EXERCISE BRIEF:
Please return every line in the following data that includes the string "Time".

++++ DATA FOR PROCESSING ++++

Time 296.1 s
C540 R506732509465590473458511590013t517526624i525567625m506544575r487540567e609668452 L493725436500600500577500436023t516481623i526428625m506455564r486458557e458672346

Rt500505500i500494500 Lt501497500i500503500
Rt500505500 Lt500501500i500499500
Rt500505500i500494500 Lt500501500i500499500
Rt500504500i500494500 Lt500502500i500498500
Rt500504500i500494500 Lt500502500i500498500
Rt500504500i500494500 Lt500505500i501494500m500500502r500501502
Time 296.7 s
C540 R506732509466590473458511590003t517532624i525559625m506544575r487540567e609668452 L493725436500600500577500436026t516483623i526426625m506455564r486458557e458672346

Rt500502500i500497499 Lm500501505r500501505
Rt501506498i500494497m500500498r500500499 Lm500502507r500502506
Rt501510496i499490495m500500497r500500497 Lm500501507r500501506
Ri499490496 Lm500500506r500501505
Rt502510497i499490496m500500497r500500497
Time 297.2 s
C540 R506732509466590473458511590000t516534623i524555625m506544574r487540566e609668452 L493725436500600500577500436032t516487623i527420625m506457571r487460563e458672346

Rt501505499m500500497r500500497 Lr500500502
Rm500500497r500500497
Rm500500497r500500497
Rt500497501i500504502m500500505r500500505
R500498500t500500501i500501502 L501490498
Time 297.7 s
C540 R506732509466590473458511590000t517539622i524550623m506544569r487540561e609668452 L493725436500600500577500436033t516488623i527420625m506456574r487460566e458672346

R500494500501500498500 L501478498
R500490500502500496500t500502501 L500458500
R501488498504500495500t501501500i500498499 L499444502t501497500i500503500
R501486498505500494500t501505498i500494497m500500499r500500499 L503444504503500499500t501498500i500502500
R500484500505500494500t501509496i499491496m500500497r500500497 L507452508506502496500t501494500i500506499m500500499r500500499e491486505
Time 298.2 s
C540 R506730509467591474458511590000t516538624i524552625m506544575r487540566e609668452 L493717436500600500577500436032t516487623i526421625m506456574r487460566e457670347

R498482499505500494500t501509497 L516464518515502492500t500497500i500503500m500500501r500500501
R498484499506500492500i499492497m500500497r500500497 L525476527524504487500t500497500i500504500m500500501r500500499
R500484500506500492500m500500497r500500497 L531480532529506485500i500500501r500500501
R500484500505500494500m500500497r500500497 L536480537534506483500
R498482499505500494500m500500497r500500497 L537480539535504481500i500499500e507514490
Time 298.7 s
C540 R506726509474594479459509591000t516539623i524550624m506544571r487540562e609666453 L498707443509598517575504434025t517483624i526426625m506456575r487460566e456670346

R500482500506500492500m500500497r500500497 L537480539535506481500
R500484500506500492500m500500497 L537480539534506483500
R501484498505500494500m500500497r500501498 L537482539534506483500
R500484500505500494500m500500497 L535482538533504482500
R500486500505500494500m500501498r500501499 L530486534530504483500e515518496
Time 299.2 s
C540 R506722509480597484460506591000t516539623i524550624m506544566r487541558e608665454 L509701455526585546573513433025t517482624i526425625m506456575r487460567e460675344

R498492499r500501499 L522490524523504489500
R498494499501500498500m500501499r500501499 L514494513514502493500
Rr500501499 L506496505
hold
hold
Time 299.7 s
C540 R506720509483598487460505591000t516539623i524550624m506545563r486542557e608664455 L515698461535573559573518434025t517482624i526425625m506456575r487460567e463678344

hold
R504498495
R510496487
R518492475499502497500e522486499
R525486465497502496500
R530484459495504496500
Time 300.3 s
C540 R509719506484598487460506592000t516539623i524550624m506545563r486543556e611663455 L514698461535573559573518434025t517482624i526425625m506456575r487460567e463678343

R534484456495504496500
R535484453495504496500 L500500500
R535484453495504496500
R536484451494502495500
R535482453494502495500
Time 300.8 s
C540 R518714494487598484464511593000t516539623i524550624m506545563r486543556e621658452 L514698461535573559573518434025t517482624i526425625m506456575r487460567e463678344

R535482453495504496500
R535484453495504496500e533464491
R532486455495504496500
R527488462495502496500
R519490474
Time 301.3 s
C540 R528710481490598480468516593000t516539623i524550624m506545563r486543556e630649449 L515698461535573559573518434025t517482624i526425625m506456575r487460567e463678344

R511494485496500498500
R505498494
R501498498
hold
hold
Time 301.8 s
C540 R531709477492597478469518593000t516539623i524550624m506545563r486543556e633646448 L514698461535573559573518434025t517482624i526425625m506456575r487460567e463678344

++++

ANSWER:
Time 296.1 s
Time 296.7 s
Time 297.2 s
Time 297.7 s
Time 298.2 s
Time 298.7 s
Time 299.2 s
Time 299.7 s
Time 300.3 s
Time 300.8 s
Time 301.3 s
Time 301.8 s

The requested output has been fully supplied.